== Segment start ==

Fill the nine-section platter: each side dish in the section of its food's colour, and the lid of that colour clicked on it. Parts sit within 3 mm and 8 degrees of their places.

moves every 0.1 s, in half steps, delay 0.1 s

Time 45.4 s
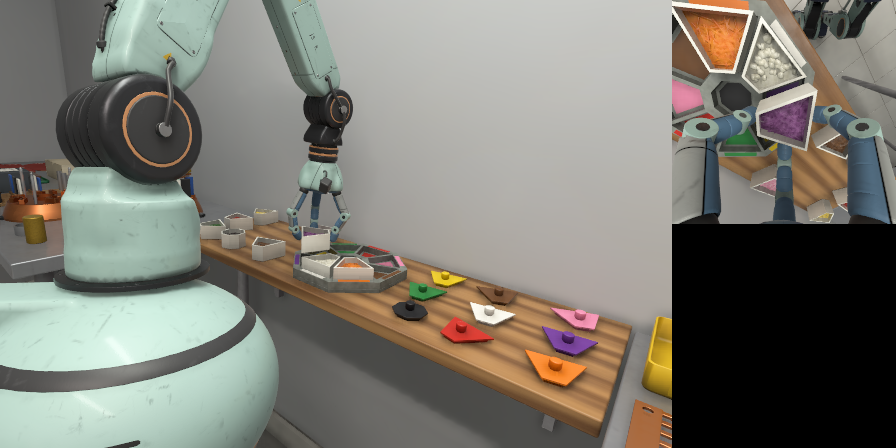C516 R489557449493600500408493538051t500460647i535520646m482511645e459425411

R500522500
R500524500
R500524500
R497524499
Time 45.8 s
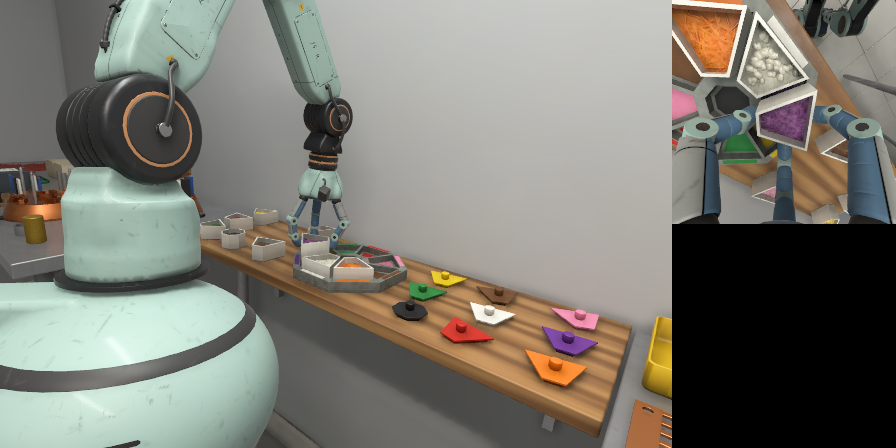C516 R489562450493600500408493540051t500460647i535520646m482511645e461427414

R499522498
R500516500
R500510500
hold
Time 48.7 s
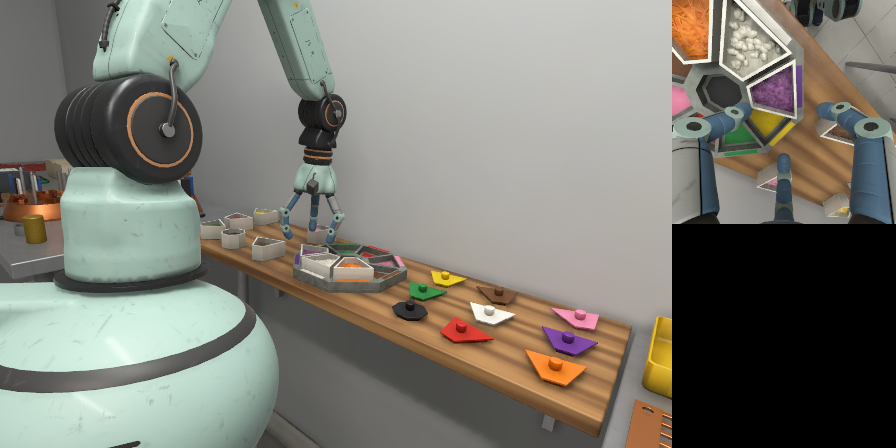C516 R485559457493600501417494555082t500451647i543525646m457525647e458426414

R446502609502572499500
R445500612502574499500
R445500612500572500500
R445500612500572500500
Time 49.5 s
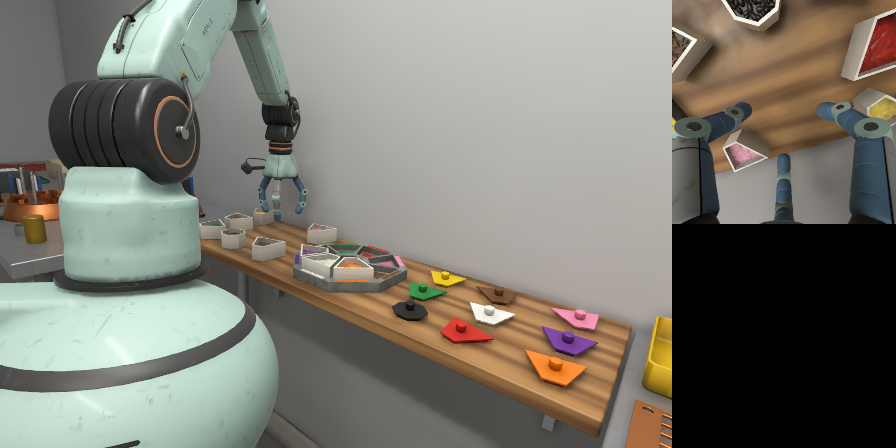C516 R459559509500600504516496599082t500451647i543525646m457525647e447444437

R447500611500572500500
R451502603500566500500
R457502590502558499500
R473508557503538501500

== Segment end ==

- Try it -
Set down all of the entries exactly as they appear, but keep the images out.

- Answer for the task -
Fill the nine-section platter: each side dish in the section of its food's colour, and the lid of that colour clicked on it. Parts sit within 3 mm and 8 degrees of their places.

moves every 0.1 s, in half steps, delay 0.1 s

Time 45.4 s
C516 R489557449493600500408493538051t500460647i535520646m482511645e459425411

R500522500
R500524500
R500524500
R497524499
Time 45.8 s
C516 R489562450493600500408493540051t500460647i535520646m482511645e461427414

R499522498
R500516500
R500510500
hold
Time 48.7 s
C516 R485559457493600501417494555082t500451647i543525646m457525647e458426414

R446502609502572499500
R445500612502574499500
R445500612500572500500
R445500612500572500500
Time 49.5 s
C516 R459559509500600504516496599082t500451647i543525646m457525647e447444437

R447500611500572500500
R451502603500566500500
R457502590502558499500
R473508557503538501500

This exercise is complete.